Dear Dr G,

I am a 23-year-old university student who is emailing you with a bit of embarrassment. I am having the time of my life and embarking on sexual adventures.

Even though I am always cautious, I had a shock recently when I started having some painful twitches in my left testicle.

I thought nothing of it until it started getting excruciatingly painful and massively swollen and while I was initially embarrassed to see a doctor, I gave in when I developed a fever.

The doctor thought it was a simple urinary tract infection and gave me penicillin, which did not help much. Additionally, the urine culture turned up negative.

I then went back, and the doctor I saw told me that such infections are quite rare among young men and I was rather dismissive when he said that I may have contracted chlamydia.

To my horror, the test results turned up positive.

How can this be the case considering that I am always cautious and use protection when it comes to sex? Additionally, how can I show symptoms when I have not had sex for at least three months?

As such, I am putting Dr G on the spot to ask what is chlamydia and how did I contract it? Also, how can chlamydia affect the testicles?

What is the treatment for chlamydia and would it be any different if the testicles are involved?

Finally, what are the long-term consequences I face?

Yours truly,

Swollen Sam

Chlamydia is one of the most common bacterial infections worldwide, and is ranked the most common sexually transmitted infections (STI). It accounts for 55% of all such bacterial infections with an estimated 131 million new infections contracted each year.

The World Health Organization (WHO) reports that young adults, particularly those aged 15-24, are

disproportionately affected by chlamydia and it often goes unnoticed due to its asymptomatic nature, which poses a significant challenge in terms of prevention and control.

Some reports have estimated that up to 7% sexually active men and 20% of sexually active women are infected with chlamydia in the US. One report even highlighted that 9% female students from certain American colleges are oblivious of dormant chlamydia.

In the realm of sexually transmitted infections, chlamydia is notorious for complications. One of these consequences in women include Pelvic Inflammatory Disease and Chronic Pelvic Pain. In men, the infection can result in epididymal orchitis, which is a painful condition that affects the male reproductive system. Epididymal orchitis occurs when the infection spreads from the urethra or bladder to the epididymis, a tightly coiled tube responsible for carrying and storing sperm. Chlamydia trachomatis, the bacterium responsible for chlamydia, can ascend in the genital tract, leading to inflammation and swelling of the epididymis. This condition can result in severe pain and discomfort, affecting fertility if left untreated.
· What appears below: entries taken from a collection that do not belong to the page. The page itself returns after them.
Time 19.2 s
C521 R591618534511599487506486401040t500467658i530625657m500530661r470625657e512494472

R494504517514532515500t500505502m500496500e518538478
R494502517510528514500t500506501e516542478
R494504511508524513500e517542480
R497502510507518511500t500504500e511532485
The classic initial symptoms of chlamydia-induced epididymal orchitis are unilateral or bilateral pain and tenderness in the testicles. The pain can range from mild discomfort to an intense, throbbing sensation. The affected testicle and the adjacent one then become swollen and tender to touch, leading to a visibly larger and distorted appearance.

Individuals may experience a fever accompanied by chills, indicating an inflammatory response to the infection.

The diagnosis of chlamydia infection is often delayed as the symptoms may mimic common bacterial infections of the urinary tract such as E. Coli. The urine culture for the identification of bacterial types often fails due to chlamydia trachomatis being an obligate intracellular organism that does not survive on a petri dish. The only definitive diagnosis of a chlamydia infection is the PCR identification of the bacterial DNA. Such investigations are often costly and time consuming.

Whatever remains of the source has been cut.